When the rotary plate 1 rotates, the magnetic fluid 13 near the outer peripheral portion of the bearing 4 is sucked by the pump effect, and the lubricating film pressure 12 as shown in FIG. 4 is generated in the bearing gap 11. After passing through the bearing gap 11, the magnetic fluid 13 is discharged into the bearing inner circumferential groove 14 and guided to the pipe 15 by the pump 8. The magnetic fluid 13 cooled by the cooler 9 is returned to the outer peripheral portion of the bearing 4 again. In this way, the magnetic fluid 13 circulates and functions as a lubricant.

On the other hand, in order to prevent the magnetic fluid 13 from leaking from the bearing 4, a tooth 17 and a permanent magnet 16 are provided on the inner circumference of the bearing 4 and on the outer circumference of the bearing 4 to provide a magnetic fluid seal mechanism. ing. A magnetic circuit as shown by the broken line in FIG. 1 is generated by the permanent magnet 16. At this time, as described above, the material of the rotary plate 1 must be non-magnetic, and if it is a magnetic material, the bearing gap 11 is smaller than the labyrinth gap, so the magnetic circuit is not as shown. No With the magnetic circuit as shown in the figure, the magnetic fluid film 18 is reliably formed in the gap between the tooth 17 and the rotating shaft 3, and the perfect sealing function can be maintained.

With the above operation, not only a stable lubrication performance is obtained, but also by providing a magnetic fluid seal mechanism using magnetic fluid as a lubricant, it is possible to prevent the lubricant from leaking into and out of the machine.

[0015]

[Effect of the device]

 According to the present invention, it is possible to completely seal the leakage of the lubricant from the bearing portion and to obtain a sufficient lubrication performance in a wide range from the stopped state to the high speed operation region.
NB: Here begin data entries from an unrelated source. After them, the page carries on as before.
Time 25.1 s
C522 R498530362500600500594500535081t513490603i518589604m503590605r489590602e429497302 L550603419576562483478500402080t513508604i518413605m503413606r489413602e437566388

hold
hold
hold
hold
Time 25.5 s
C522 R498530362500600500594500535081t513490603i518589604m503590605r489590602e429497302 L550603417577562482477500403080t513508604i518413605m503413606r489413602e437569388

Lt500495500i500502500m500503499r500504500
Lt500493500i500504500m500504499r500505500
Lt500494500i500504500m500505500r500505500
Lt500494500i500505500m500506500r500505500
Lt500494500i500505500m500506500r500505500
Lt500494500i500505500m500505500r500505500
As a result, the bearing performance is reduced and environmental pollution is improved, and it becomes a maintenance-free bearing device with excellent long-term reliability, and it is possible to provide a rotating machine with high performance and excellent long-term reliability.

[Brief description of drawings]

FIG. 1 is a sectional view showing an embodiment of the present invention.
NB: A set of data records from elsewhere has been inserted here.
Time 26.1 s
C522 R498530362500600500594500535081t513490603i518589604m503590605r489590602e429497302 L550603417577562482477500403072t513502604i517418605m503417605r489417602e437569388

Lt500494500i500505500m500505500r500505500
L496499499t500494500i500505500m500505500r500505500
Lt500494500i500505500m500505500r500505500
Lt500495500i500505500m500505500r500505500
FIG. 2 is a sectional view for explaining a conventional technique.

FIG. 3 is an explanatory view showing a spiral groove provided in the rotary plate 1.
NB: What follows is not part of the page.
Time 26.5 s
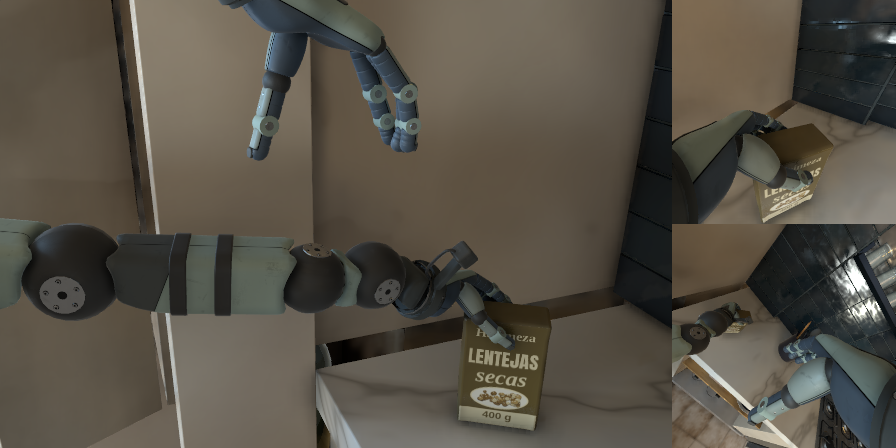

FIG. 4 is an explanatory view showing a pressure distribution generated in a radial direction of a rotating plate.

[Explanation of symbols]

 1 ... Rotating plate 10 ... Labyrinth 2 ... Fixing ring 11 ... Bearing gap 3 ... Rotating shaft 12 ... Pressure distribution 4 ... Bearing 13 ... Magnetic fluid 5 ... Spiral groove 14 ... Bearing inner circumferential groove 6a, 6b ... Lubricant 15 ... Piping 7 ... Bearing bracket 16 ... Permanent magnet 8 ... Pump 17 ... Teeth 9 ... Cooler 18 ... Magnetic fluid film

Claims (1)

[Scope of utility model registration request] 1. A non-magnetic rotary plate mounted on a rotary shaft and having a suction-type spiral groove, and a permanent magnet provided on the outer peripheral side so as to sandwich the rotary plate with a predetermined gap from the rotary plate. A bearing having a plurality of teeth on the inner peripheral side; a magnetic fluid filled in the gap; and a magnetic fluid circulating device for discharging the magnetic fluid from the inner peripheral side of the bearing and returning it to the outer peripheral side. Characteristic magnetic fluid thrust bearing device.